André-Joseph Dubois : Le Septième Cercle


Dubois

Si comme le soutient Sartre, « tout homme est tout l’homme » – j’ai tenté de montrer la force de cette hypothèse ici – pourquoi un vrai salaud, réel ou fictif, ne nous en apprendrait-il pas en matière d’Humanité ? Et si cette idée peut encore choquer, plus d’un demi-siècle après Eichmann à Jérusalem (Arendt, 1963) c’est que nous avons décidément bien du mal à digérer la « banalité du mal » et que son corollaire, à savoir le caractère « trop humain » des crapules, nous ulcère encore plus douloureusement.

Nous brûler à l’estomac, c’est le risque calculé, que prend Dubois pour nous raconter l’histoire de ce Léon peu recommandable, qui, parti de Herstal, a traversé la planète et l’histoire de la deuxième moitié du XXeS, en témoin privilégié pour ne pas dire en principal suspect. Dès la première page, on ne sait pas vraiment à qui Léon se confesse, mais il parle durant 16 jours et 16 chapitres à une dame qui nous représente au cœur-même du texte et, bien que muette, ne peut manifestement pas cacher sa gêne quand il va trop loin dans ses aveux, comme si elle buvait à notre place toute cette honte qui finit quand même par nous éclabousser un peu. Ce dispositif littéraire en jeu de miroirs nous oblige écouter Léon jusqu’au bout, quand, par exemple, il se réjouit de la mort de Julien Lahaut ou quand il révèle comment il a abattu froidement sa petite amie algérienne. Je n’en dirai pas plus pour ne pas spoiler cette série où tous les épisodes sont captivants autant que dérangeants. Et la fin nous réserve encore une surprise de taille.

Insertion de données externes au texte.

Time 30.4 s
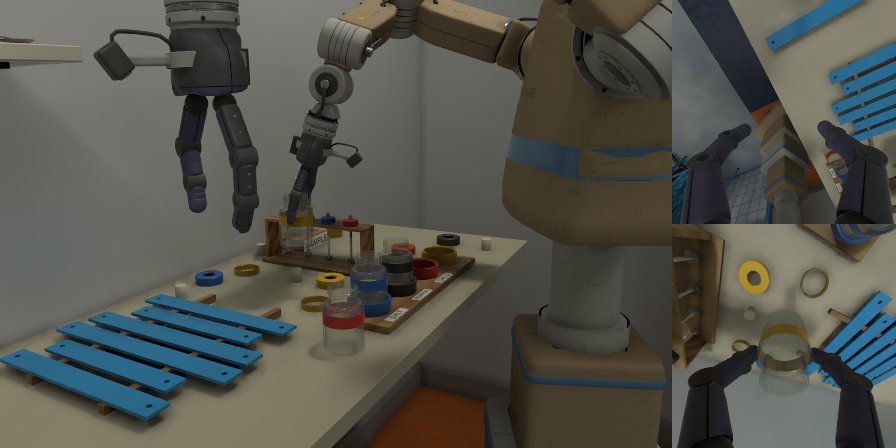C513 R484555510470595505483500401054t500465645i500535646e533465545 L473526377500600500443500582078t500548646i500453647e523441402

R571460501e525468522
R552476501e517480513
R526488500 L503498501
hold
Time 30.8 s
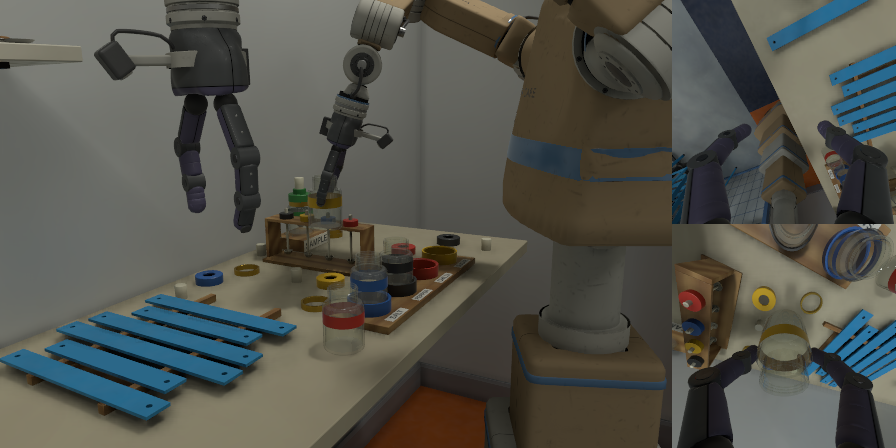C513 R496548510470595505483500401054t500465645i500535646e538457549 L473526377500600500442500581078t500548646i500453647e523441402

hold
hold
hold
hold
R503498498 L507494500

Qu’on ne s’y trompe toutefois pas : il n’y a dans ce récit nulle trace de complaisance malsaine ! Le romancier aurait pu nous raconter ces moments importants de l’histoire récente, entre le deuxième conflit mondial et la fin de la guerre froide, à partir d’un personnage bien plus convenable politiquement, c’est certain ! Mais il a eu l’intelligence et surtout le courage de ne pas chercher la facilité et de s’engluer - le mot est de Sartre aussi ! - dans cette bonne conscience qui devient aujourd’hui la norme consensuelle, pour ne pas dire commerciale.

A l’instar de Ptiluc, qui, sur la couverture célèbre d’une de ses bandes dessinées, nous montre des rats qui rient aux larmes en lisant La Peste de Camus, André-Joseph Dubois nous force à adopter un autre point de vue ou plutôt le point de vue de l’autre. Il faut la passion de l’Homme – et tant pis si cette passion est inutile - pour oser l’éclairer d’un jour si froid et croire éperdument en l’intelligence du lecteur pour lui accorder une telle preuve de confiance.

 

Stéphane Dawans
Philosophe, Faculté d'Architecture

André-Joseph Dubois, Le Septième Cercle, Weyrich, 2020, 508 p.